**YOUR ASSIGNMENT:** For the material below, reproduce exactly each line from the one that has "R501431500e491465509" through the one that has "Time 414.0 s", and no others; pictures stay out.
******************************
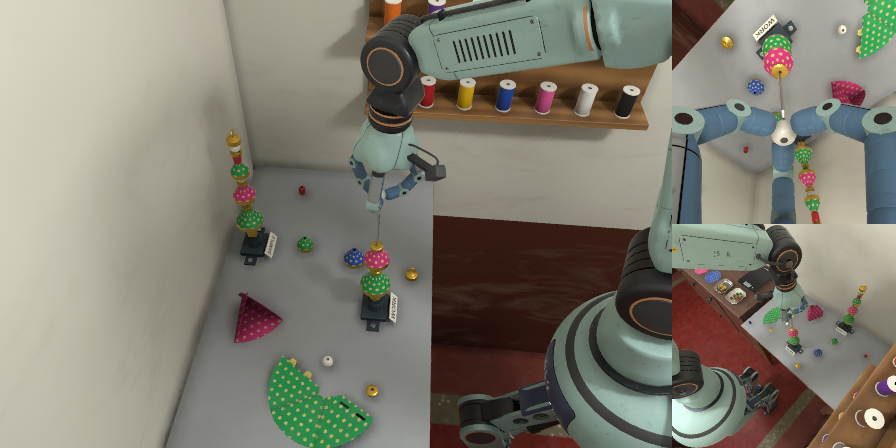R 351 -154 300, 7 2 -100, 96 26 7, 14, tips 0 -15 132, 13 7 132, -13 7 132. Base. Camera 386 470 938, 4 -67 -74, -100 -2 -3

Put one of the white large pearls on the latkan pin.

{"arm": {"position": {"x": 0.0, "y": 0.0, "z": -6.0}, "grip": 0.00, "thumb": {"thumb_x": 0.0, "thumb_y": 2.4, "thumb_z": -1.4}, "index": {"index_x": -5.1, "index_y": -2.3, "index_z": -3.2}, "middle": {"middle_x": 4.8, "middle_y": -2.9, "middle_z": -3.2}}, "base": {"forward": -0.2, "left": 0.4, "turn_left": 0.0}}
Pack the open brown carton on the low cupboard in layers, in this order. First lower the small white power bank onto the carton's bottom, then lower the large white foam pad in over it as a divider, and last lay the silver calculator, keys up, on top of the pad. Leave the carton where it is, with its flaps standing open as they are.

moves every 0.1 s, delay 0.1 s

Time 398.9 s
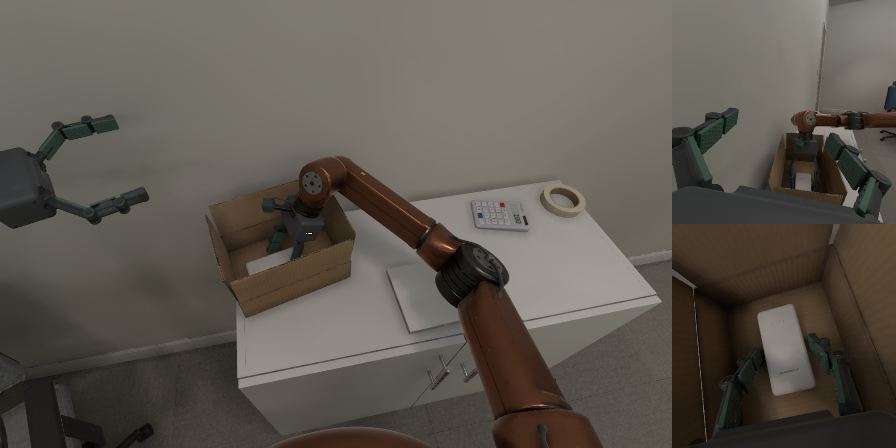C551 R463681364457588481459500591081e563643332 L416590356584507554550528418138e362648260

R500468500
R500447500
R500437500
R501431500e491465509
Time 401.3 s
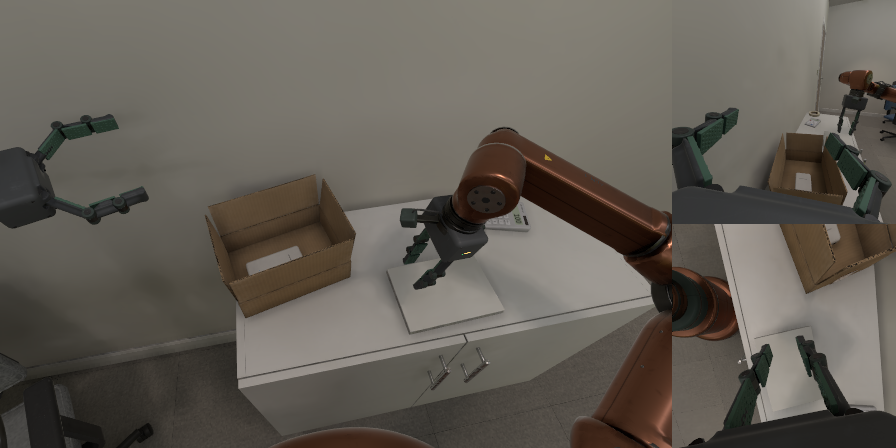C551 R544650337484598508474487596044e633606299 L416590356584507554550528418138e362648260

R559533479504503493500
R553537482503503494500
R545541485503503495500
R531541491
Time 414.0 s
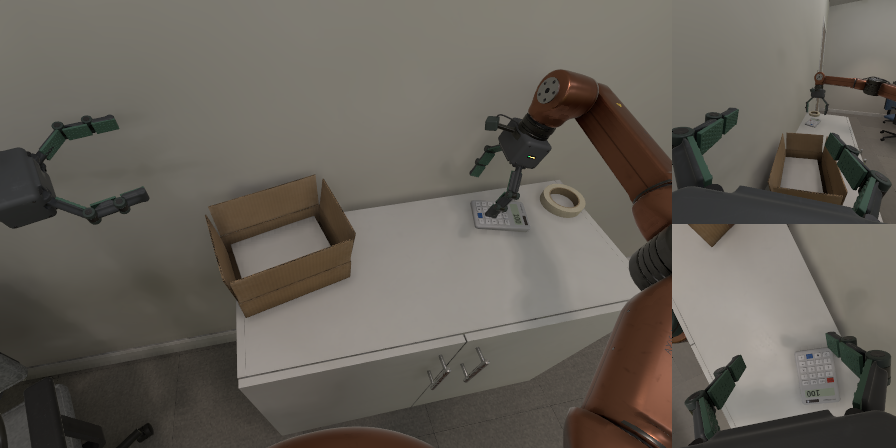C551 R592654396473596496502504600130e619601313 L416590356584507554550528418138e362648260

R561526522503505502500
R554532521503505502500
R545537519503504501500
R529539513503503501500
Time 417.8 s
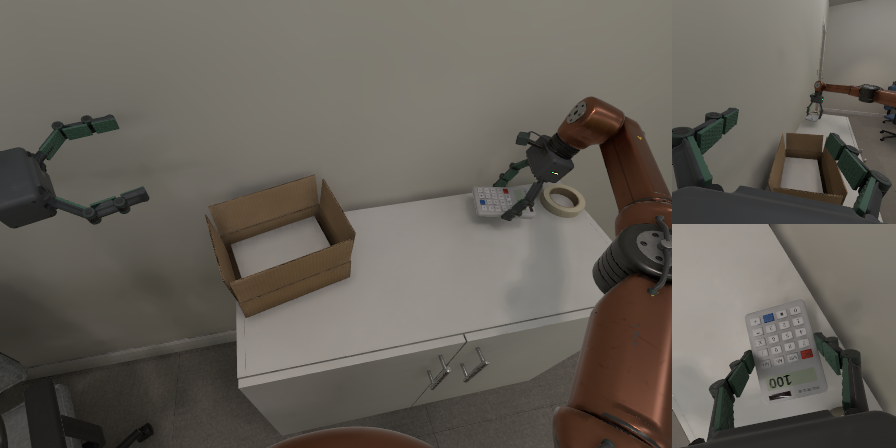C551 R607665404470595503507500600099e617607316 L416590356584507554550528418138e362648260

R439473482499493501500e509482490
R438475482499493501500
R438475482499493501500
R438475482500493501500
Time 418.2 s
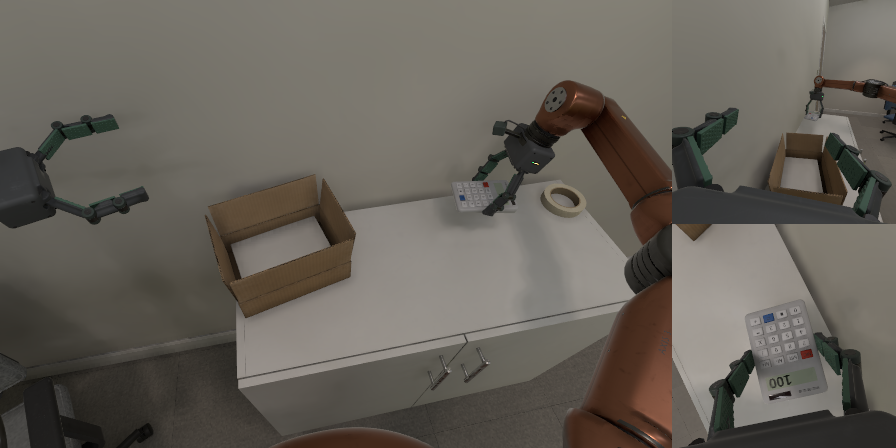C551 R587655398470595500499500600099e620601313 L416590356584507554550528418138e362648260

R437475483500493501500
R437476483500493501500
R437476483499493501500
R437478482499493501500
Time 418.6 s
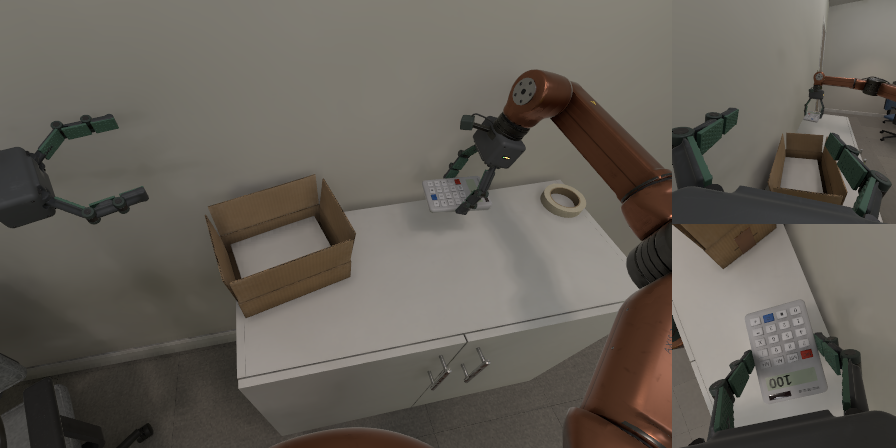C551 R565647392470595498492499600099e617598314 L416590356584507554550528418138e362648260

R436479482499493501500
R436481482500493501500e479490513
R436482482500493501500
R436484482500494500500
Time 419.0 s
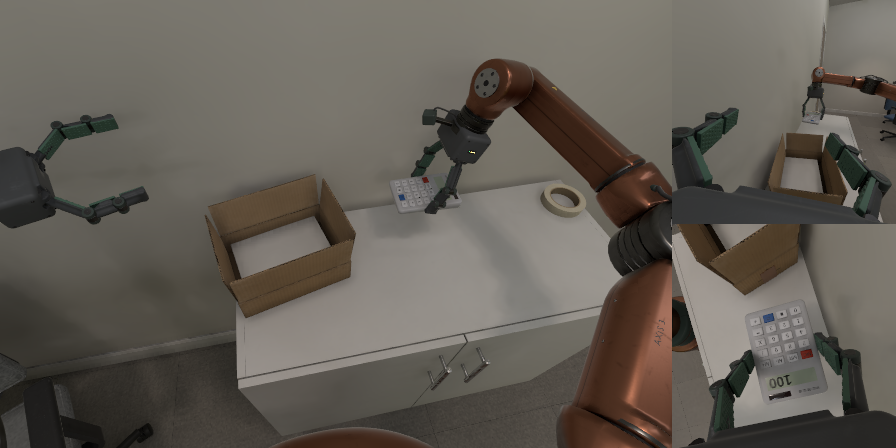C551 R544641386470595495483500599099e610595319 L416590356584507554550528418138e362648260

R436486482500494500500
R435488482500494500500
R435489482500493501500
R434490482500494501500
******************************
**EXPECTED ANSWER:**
R501431500e491465509
Time 401.3 s
C551 R544650337484598508474487596044e633606299 L416590356584507554550528418138e362648260

R559533479504503493500
R553537482503503494500
R545541485503503495500
R531541491
Time 414.0 s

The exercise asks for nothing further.